March 18, 2010

  • Springtime in Vermont

    We went to the neighbor's up the road at Pagan Lane tonight to celebrate Gwynneth's birthday. The house was a jostle with the activity of the kids, the cats and the feeling in the air of sap running. We are becoming energized and strong with the promise of thawing ground and the spring freshet. The roads are rutted, muddy, with a thin veneer of ice just above the bedrock. Bear tracks have been found at the Farm's lower compost pile. Brian pisses on the piles to ward off invaders, the male marking his territory. Bears are out and about, hungry after a winter's hibernation. Compost seems easy and delectable with no berries to be found.

    Here at our home we have taken down the bird feeders, removed the suet to the freezer in anticipation of the bears awakening in our neck of the woods. The garden edges are appearing as snow is receding. I look at the ground wanting to be worked. I plot how I will manage gardening with restrictions on my back. I will have to plant tall things, pole beans and sunflowers, trellised cucumbers. We entertain thoughts of expanding the deck and building planters that would be at my waist height so I can stand upon the ground with the soil at my hands to be worked.

    I've been told by my physical therapist that I need more rhythmical aerobic exercise. I don't use my lower body enough in my sedentary job to give my back muscles the balance that they need. So we are investing in a recumbent bike. We're getting rid of the green wing recliner. I like the chair but it is too big for our Lilliputian house. We'll move the green couch out into the living room and the bike will go in the television room. We'll place a rocking chair in the room for Erik and I will ride the bike in the morning and sometimes at night.

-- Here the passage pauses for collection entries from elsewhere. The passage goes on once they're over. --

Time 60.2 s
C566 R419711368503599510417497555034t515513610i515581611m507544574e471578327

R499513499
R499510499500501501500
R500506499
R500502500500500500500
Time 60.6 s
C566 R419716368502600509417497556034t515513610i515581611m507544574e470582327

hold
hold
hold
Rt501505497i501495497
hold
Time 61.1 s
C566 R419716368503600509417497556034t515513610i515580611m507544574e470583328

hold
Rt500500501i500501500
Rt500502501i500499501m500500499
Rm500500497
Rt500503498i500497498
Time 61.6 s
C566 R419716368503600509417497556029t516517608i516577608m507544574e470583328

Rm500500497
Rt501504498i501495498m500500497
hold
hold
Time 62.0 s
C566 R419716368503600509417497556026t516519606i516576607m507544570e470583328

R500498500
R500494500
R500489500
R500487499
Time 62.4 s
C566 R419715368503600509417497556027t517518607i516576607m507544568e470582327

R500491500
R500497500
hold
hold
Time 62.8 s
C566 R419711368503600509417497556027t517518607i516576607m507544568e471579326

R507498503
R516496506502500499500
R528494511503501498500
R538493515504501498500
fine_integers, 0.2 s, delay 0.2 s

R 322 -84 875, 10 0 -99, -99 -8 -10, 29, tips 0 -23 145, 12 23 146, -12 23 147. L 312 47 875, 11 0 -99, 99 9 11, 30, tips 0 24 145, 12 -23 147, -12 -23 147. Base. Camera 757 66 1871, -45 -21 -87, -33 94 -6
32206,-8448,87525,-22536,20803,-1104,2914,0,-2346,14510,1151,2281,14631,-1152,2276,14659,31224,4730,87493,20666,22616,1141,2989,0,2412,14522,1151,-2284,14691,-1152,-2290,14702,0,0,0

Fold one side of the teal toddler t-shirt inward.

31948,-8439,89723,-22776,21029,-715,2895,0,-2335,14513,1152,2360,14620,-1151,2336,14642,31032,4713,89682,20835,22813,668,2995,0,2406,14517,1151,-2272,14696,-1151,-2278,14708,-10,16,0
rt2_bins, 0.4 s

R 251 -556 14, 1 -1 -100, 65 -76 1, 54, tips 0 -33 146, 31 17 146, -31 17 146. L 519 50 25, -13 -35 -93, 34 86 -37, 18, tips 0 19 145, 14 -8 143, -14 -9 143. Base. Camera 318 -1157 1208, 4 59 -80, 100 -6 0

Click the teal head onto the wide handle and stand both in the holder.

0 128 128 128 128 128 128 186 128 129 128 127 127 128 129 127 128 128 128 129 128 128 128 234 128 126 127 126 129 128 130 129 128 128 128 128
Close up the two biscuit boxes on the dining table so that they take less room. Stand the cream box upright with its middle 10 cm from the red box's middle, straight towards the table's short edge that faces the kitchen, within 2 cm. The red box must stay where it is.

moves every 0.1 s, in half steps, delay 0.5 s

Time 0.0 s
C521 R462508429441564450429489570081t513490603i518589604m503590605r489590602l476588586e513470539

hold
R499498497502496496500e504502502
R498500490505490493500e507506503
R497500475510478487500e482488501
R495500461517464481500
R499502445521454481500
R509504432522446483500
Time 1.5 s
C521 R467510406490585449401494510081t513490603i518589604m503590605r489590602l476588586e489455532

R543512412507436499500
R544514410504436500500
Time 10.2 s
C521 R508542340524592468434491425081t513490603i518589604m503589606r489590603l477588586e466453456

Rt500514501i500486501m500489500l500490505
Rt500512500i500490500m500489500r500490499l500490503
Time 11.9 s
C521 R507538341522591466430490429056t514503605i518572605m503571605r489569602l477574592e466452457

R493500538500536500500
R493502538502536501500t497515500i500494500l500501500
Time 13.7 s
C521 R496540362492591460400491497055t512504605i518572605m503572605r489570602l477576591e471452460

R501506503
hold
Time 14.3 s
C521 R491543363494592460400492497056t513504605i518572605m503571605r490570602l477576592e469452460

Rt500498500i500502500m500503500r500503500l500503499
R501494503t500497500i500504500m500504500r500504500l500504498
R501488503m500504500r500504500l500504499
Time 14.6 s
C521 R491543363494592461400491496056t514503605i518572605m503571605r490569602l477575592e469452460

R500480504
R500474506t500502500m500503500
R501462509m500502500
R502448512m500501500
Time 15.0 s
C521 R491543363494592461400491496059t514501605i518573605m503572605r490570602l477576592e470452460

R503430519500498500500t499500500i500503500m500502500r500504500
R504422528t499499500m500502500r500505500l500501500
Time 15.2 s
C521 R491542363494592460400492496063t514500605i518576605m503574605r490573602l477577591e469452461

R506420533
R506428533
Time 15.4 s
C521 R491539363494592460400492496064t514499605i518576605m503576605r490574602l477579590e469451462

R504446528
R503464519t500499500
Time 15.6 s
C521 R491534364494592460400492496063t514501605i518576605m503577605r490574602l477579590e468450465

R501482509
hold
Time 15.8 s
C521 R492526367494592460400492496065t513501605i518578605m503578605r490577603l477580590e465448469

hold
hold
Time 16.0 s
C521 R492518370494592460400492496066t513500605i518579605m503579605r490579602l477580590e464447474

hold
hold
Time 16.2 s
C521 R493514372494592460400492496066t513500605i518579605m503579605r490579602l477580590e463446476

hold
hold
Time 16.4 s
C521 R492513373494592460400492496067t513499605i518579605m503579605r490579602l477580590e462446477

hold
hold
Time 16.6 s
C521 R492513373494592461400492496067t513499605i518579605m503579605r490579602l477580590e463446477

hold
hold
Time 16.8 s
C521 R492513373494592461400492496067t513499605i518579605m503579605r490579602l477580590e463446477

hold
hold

    Lately, I have been thinking that I am boring. I have reached out to old friends on Facebook and in Canada. I miss my kids, miss the feeling of family that comes with their physical presence in my life. I feel disconnected from my mother, my sister is neither comfort or companion to me of late. It occurred to me today that my new hobby could be the refurbishing of me- body, mind, spirit. Body has been sadly neglected of my attention. I could do the whole visualization think, I suppose, cut out pictures of the shape I'd like to be, mold myself into a middle aged fit woman. I keep trying to change my diet, but I love sugar and carbs more than is good for me. I have more fiber in my diet than I have had in a long time. Riding the recumbent bike, going nowhere but to me might be the better destination for now.

    Time for bed. No more ruminating.